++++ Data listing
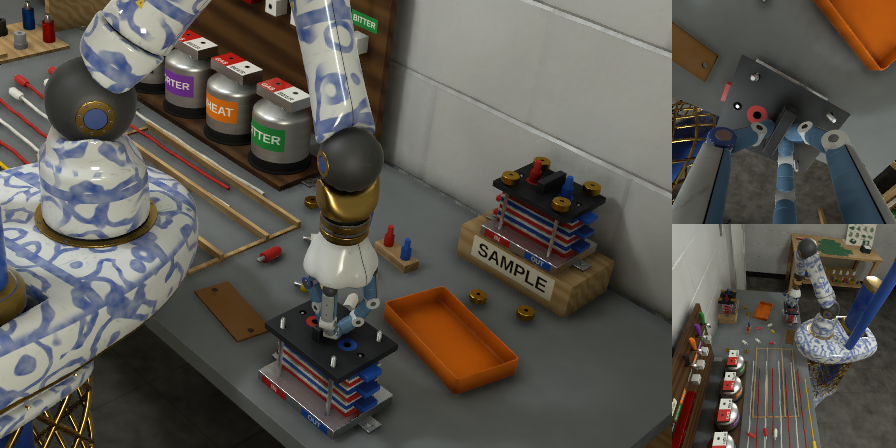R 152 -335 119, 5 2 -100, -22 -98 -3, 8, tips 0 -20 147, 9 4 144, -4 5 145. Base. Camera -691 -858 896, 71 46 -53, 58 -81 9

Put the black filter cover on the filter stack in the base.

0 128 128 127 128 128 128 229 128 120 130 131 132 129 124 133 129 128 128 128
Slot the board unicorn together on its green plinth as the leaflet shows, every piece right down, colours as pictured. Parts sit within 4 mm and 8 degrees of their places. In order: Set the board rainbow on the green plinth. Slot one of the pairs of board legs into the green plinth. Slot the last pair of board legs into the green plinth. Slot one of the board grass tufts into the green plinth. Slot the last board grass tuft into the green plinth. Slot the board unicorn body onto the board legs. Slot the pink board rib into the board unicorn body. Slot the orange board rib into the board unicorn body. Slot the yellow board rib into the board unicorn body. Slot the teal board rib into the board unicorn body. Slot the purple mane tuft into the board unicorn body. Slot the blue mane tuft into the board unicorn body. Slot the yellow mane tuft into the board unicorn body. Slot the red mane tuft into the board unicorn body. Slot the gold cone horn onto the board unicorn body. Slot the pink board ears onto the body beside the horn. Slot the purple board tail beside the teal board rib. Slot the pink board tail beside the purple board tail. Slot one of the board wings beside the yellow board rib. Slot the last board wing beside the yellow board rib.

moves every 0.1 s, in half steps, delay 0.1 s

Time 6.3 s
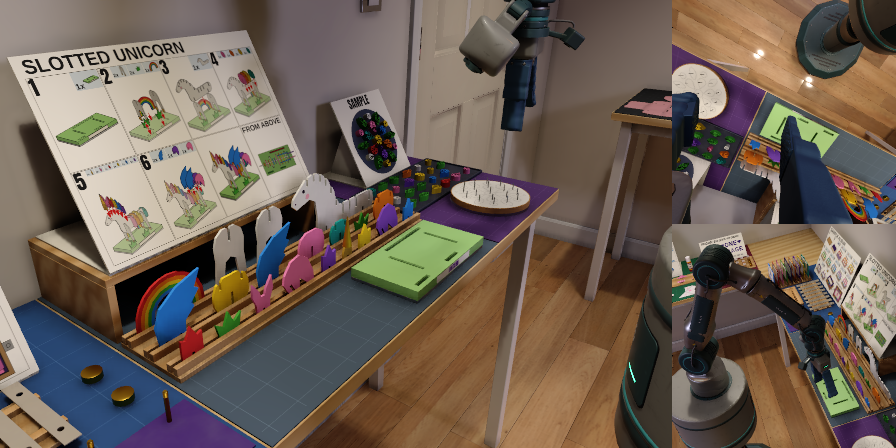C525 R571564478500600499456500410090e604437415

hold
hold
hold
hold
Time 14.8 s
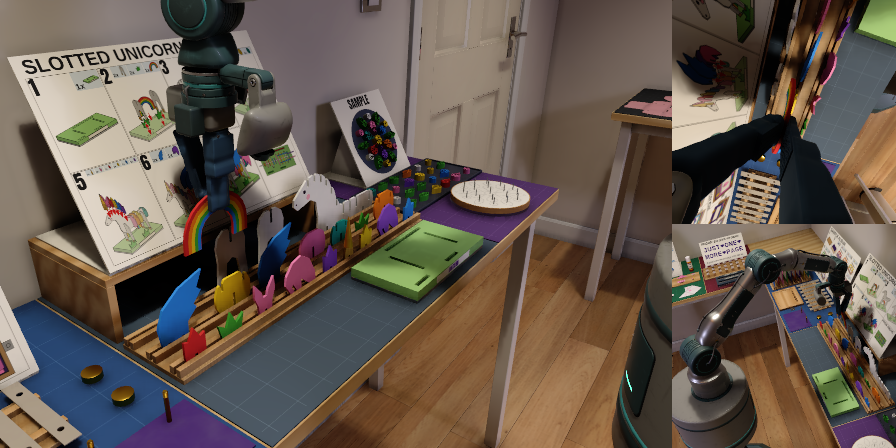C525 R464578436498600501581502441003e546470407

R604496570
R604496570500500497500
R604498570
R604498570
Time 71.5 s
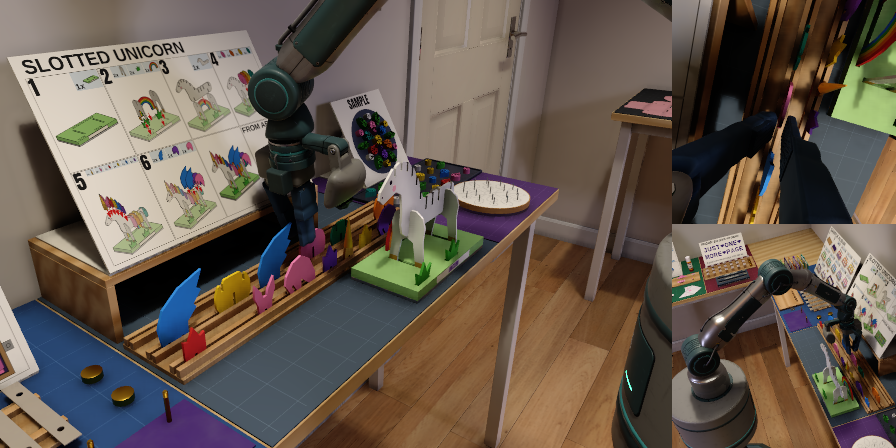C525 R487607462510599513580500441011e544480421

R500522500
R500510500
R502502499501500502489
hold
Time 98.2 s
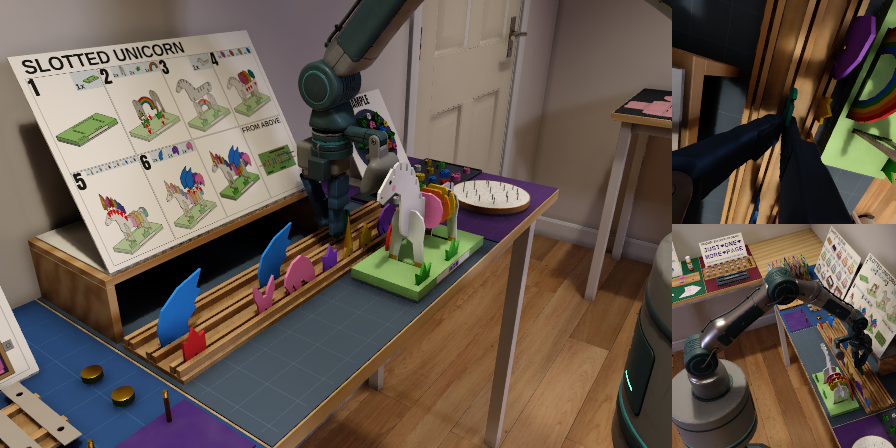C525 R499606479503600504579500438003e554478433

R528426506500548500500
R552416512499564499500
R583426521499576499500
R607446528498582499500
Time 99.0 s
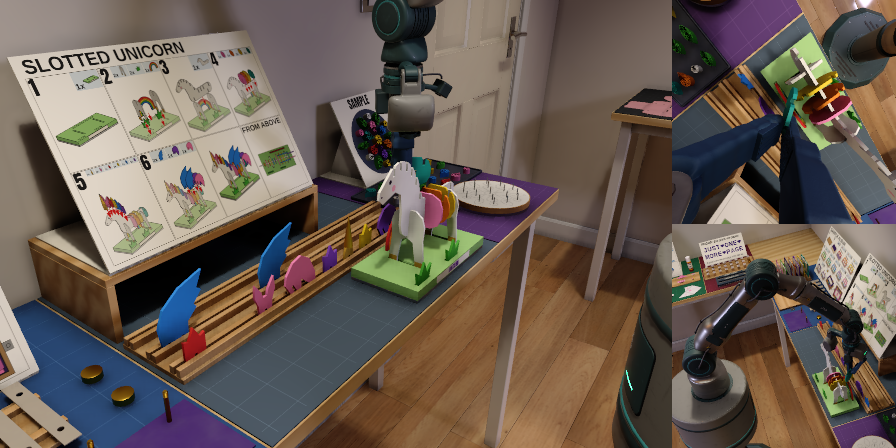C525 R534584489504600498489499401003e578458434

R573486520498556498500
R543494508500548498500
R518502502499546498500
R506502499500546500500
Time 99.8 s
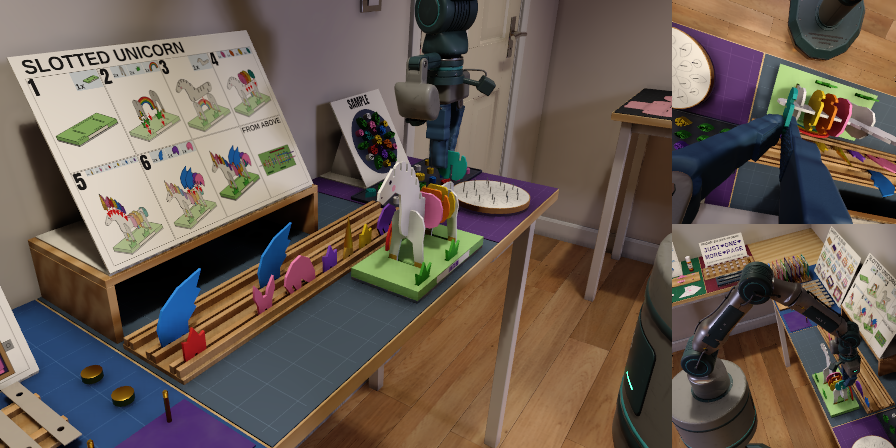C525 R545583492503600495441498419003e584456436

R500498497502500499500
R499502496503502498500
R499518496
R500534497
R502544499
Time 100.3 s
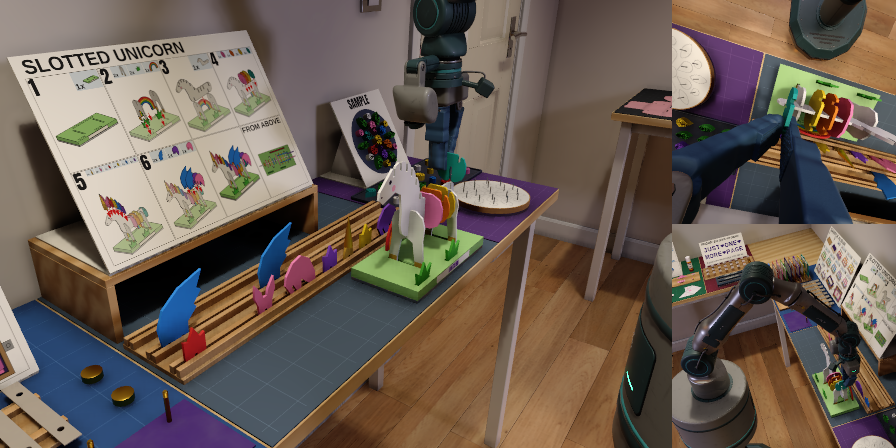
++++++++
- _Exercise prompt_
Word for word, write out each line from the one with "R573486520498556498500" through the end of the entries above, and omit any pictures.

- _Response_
R573486520498556498500
R543494508500548498500
R518502502499546498500
R506502499500546500500
Time 99.8 s
C525 R545583492503600495441498419003e584456436

R500498497502500499500
R499502496503502498500
R499518496
R500534497
R502544499
Time 100.3 s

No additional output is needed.